Escrito por: Azalea Marrufo
Te imaginas un tlacoyo o un taco sin sus nopalitos; alguna vez has pensado en la posibilidad de tomar jugo desintoxicante de piña, apio y nopal, pero sin nopal. Pues una plaga podría convertir esa pesadilla en realidad.
Resulta que un bicho llamado cactoblastis cactorum, mejor conocido como Palomilla del nopal, endémico del norte de Argentina, en 1926, fue introducido intencionalmente en Australia para controlar ahí la proliferación de nopales, cactácea que no es endémica de ahí, sino que fue llevada por los ingleses, quienes no andaban precisamente turisteando, en el siglo XVIII desde Brasil; dicha proliferación quería controlarse porque le estaba ganando terreno a la industria ganadera. Fue “tan efectiva” la acción de la palomilla que consiguió extinguirlo del suelo australiano eliminando 26 millones de hectáreas de nopal.
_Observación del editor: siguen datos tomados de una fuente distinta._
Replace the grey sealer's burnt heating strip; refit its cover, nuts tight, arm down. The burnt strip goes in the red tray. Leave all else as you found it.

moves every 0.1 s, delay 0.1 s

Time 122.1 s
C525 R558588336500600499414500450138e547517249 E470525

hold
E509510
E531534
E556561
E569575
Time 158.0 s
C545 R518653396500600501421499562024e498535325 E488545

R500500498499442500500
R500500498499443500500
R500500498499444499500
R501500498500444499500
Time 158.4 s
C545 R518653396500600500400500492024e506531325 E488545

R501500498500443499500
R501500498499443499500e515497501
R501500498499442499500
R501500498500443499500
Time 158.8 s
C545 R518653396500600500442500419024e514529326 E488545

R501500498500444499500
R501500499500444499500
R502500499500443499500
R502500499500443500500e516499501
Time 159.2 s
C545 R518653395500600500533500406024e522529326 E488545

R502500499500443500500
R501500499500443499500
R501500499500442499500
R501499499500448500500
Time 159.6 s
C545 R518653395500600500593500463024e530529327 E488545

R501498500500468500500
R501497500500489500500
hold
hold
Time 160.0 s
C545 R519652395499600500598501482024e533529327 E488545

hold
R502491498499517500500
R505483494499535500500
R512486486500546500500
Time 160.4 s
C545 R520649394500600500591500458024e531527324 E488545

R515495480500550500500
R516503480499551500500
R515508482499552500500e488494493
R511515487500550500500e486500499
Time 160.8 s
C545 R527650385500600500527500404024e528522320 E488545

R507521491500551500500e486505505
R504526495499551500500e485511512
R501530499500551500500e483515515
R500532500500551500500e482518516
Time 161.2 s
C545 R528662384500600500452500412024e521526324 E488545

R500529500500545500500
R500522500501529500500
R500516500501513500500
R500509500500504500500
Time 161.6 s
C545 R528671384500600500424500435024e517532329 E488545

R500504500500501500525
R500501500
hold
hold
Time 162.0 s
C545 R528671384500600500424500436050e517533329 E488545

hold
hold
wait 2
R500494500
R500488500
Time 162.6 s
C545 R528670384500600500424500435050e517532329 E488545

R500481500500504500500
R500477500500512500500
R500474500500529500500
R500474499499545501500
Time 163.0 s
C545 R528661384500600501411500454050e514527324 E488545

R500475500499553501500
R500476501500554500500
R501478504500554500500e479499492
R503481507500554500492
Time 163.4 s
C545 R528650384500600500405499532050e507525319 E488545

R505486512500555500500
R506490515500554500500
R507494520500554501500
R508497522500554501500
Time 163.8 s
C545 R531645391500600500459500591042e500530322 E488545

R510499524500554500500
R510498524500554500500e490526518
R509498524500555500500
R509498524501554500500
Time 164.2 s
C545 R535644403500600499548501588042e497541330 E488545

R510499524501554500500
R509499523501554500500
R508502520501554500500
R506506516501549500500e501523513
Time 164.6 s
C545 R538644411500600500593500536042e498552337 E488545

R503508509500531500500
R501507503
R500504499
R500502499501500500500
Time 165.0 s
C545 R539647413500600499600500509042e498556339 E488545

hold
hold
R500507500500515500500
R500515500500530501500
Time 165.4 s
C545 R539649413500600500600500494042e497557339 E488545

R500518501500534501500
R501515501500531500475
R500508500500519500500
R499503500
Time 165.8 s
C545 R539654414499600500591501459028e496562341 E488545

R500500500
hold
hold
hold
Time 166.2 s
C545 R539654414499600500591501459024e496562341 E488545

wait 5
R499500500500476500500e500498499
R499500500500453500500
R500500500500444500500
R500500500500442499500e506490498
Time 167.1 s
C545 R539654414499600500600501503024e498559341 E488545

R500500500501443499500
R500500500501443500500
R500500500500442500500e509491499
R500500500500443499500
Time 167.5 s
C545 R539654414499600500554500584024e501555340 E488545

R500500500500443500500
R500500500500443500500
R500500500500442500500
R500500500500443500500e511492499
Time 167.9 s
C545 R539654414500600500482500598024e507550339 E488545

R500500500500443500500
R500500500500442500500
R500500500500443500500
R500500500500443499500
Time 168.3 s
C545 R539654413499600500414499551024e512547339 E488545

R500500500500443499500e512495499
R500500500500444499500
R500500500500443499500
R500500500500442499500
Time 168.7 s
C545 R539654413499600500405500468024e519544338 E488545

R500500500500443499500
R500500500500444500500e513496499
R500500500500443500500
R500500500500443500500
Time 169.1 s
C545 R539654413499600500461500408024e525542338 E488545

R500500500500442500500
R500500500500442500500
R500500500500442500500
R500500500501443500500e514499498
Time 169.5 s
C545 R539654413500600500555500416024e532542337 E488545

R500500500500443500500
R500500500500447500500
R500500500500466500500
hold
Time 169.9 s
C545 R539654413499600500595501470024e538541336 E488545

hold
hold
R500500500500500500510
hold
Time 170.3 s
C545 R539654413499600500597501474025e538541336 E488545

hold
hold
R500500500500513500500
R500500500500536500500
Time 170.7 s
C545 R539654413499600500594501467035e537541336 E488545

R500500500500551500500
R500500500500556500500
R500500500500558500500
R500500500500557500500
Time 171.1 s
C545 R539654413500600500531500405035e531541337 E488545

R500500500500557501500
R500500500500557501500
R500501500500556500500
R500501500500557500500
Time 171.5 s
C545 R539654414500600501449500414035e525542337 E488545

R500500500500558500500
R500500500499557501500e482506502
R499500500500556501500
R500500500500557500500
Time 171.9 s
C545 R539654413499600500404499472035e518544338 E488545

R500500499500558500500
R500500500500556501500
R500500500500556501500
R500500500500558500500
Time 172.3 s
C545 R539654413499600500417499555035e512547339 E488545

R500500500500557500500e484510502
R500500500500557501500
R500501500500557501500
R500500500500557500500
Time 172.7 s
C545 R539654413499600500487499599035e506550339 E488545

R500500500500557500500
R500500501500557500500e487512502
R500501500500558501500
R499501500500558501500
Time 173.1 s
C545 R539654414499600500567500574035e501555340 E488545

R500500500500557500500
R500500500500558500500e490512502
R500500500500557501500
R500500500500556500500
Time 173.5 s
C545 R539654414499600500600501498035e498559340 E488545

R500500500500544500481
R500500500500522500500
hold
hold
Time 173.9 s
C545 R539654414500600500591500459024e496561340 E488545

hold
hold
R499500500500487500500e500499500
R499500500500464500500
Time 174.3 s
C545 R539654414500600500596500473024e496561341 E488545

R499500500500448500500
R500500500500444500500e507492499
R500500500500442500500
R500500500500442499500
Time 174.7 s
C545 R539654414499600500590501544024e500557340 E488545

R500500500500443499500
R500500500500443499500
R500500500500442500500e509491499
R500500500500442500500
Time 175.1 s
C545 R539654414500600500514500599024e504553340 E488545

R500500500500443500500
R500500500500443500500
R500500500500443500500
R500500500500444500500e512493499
Dado su “éxito”, las larvas australianas de la palomilla fueron introducidas, por los mismos motivos a Sudáfrica, Hawái y los países caribeños desde donde su dispersión se salió de control, de tal -mala- suerte que en 1989 llegó a Florida y de acuerdo con las investigaciones su arribo a territorio estadounidense se debió a transacciones comerciales, de tierra caribeña a norteamérica, llevadas a cabo por la cadena transnacional de supermercados walmart. Actualmente, la palomilla tiene presencia en toda la península de Florida, Georgia, Carolina del Sur, Alabama, Misisipi y Luisiana, ya se encuentra a 900 km de la frontera mexicana de Tamaulipas y cada año avanza 160 kilómetros su dispersión.[1]
Sin maíz no hay país, sin nopalitos tampoco
Los nopales (Opuntia) se clasifican en 377 especies, todas endémicas de América, de las cuales 107 son originarias de México constituyéndose como el país con la mayor diversidad de nopales del mundo.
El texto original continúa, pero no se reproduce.